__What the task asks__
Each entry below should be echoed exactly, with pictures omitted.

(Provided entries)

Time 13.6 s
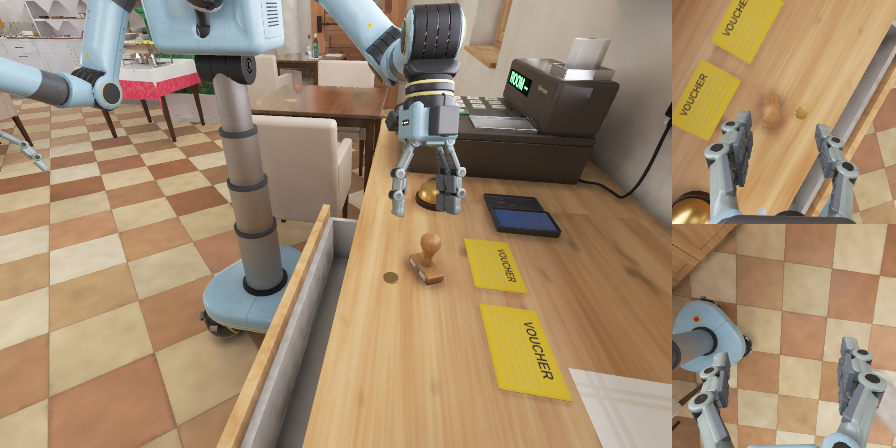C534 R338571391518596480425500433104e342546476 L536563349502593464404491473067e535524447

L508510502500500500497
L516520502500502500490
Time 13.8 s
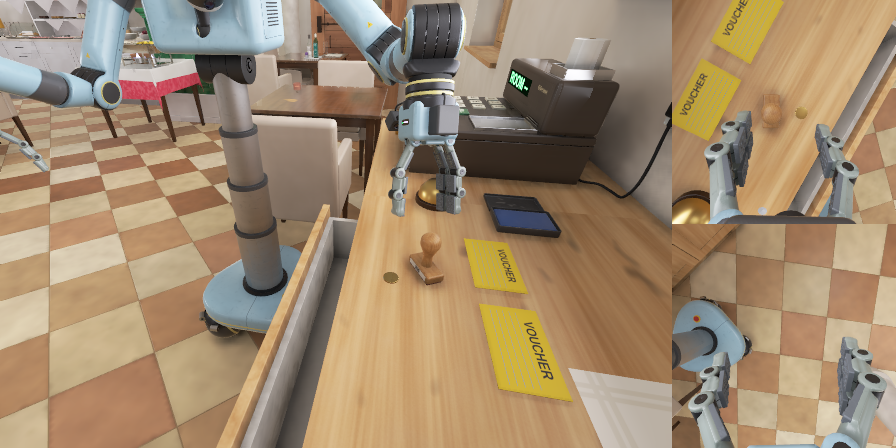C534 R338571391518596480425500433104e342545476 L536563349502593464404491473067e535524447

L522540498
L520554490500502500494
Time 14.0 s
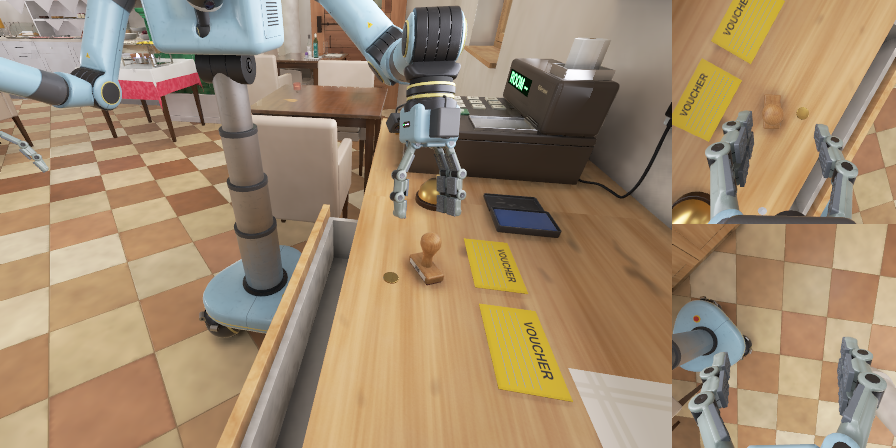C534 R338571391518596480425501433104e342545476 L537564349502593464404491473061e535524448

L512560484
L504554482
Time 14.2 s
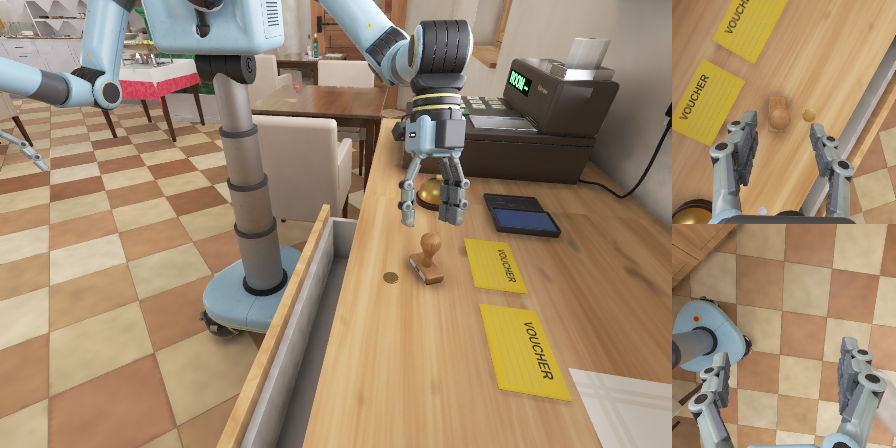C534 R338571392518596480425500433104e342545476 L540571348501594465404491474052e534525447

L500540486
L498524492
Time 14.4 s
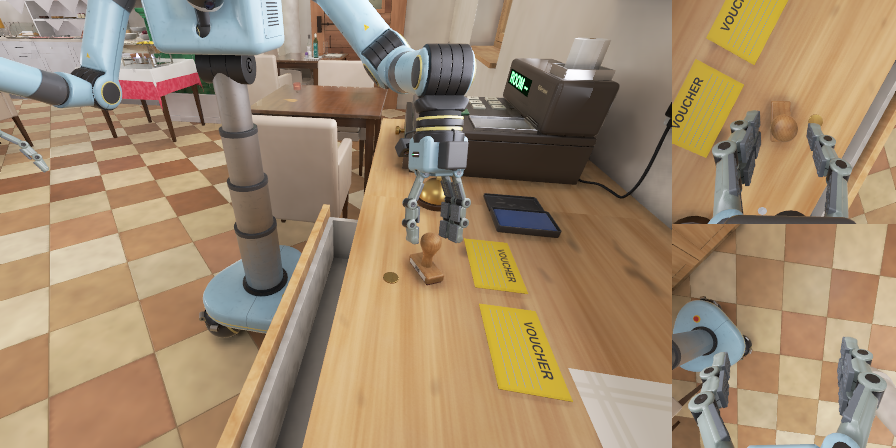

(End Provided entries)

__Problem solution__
Time 13.6 s
C534 R338571391518596480425500433104e342546476 L536563349502593464404491473067e535524447

L508510502500500500497
L516520502500502500490
Time 13.8 s
C534 R338571391518596480425500433104e342545476 L536563349502593464404491473067e535524447

L522540498
L520554490500502500494
Time 14.0 s
C534 R338571391518596480425501433104e342545476 L537564349502593464404491473061e535524448

L512560484
L504554482
Time 14.2 s
C534 R338571392518596480425500433104e342545476 L540571348501594465404491474052e534525447

L500540486
L498524492
Time 14.4 s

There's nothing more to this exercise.